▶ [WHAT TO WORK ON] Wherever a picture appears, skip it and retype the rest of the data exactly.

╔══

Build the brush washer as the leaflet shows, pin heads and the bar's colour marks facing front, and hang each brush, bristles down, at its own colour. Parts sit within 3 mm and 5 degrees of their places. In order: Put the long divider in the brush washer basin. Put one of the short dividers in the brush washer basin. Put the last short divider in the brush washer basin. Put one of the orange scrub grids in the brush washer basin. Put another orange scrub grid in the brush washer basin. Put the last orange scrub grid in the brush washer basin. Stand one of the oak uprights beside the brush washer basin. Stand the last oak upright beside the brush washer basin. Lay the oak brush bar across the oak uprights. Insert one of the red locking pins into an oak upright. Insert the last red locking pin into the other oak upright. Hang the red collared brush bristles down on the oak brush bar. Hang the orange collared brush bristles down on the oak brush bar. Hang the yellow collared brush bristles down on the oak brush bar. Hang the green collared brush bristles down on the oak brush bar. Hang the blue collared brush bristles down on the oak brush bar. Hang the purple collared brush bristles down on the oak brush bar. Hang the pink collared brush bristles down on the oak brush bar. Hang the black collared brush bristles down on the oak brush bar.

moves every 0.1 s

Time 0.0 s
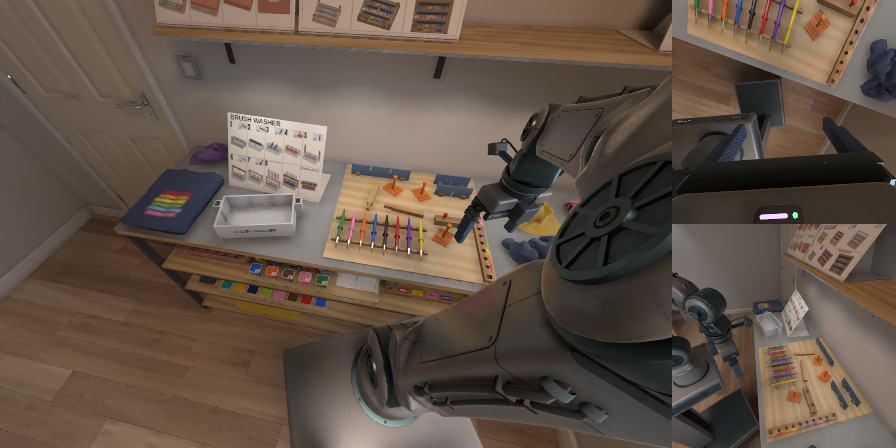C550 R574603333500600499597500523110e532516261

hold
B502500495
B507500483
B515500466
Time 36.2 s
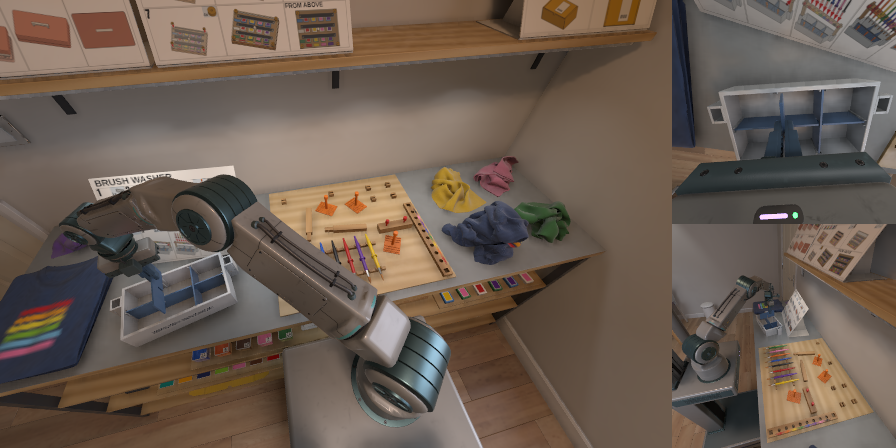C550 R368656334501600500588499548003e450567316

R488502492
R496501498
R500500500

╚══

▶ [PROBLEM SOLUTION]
Build the brush washer as the leaflet shows, pin heads and the bar's colour marks facing front, and hang each brush, bristles down, at its own colour. Parts sit within 3 mm and 5 degrees of their places. In order: Put the long divider in the brush washer basin. Put one of the short dividers in the brush washer basin. Put the last short divider in the brush washer basin. Put one of the orange scrub grids in the brush washer basin. Put another orange scrub grid in the brush washer basin. Put the last orange scrub grid in the brush washer basin. Stand one of the oak uprights beside the brush washer basin. Stand the last oak upright beside the brush washer basin. Lay the oak brush bar across the oak uprights. Insert one of the red locking pins into an oak upright. Insert the last red locking pin into the other oak upright. Hang the red collared brush bristles down on the oak brush bar. Hang the orange collared brush bristles down on the oak brush bar. Hang the yellow collared brush bristles down on the oak brush bar. Hang the green collared brush bristles down on the oak brush bar. Hang the blue collared brush bristles down on the oak brush bar. Hang the purple collared brush bristles down on the oak brush bar. Hang the pink collared brush bristles down on the oak brush bar. Hang the black collared brush bristles down on the oak brush bar.

moves every 0.1 s

Time 0.0 s
C550 R574603333500600499597500523110e532516261

hold
B502500495
B507500483
B515500466
Time 36.2 s
C550 R368656334501600500588499548003e450567316

R488502492
R496501498
R500500500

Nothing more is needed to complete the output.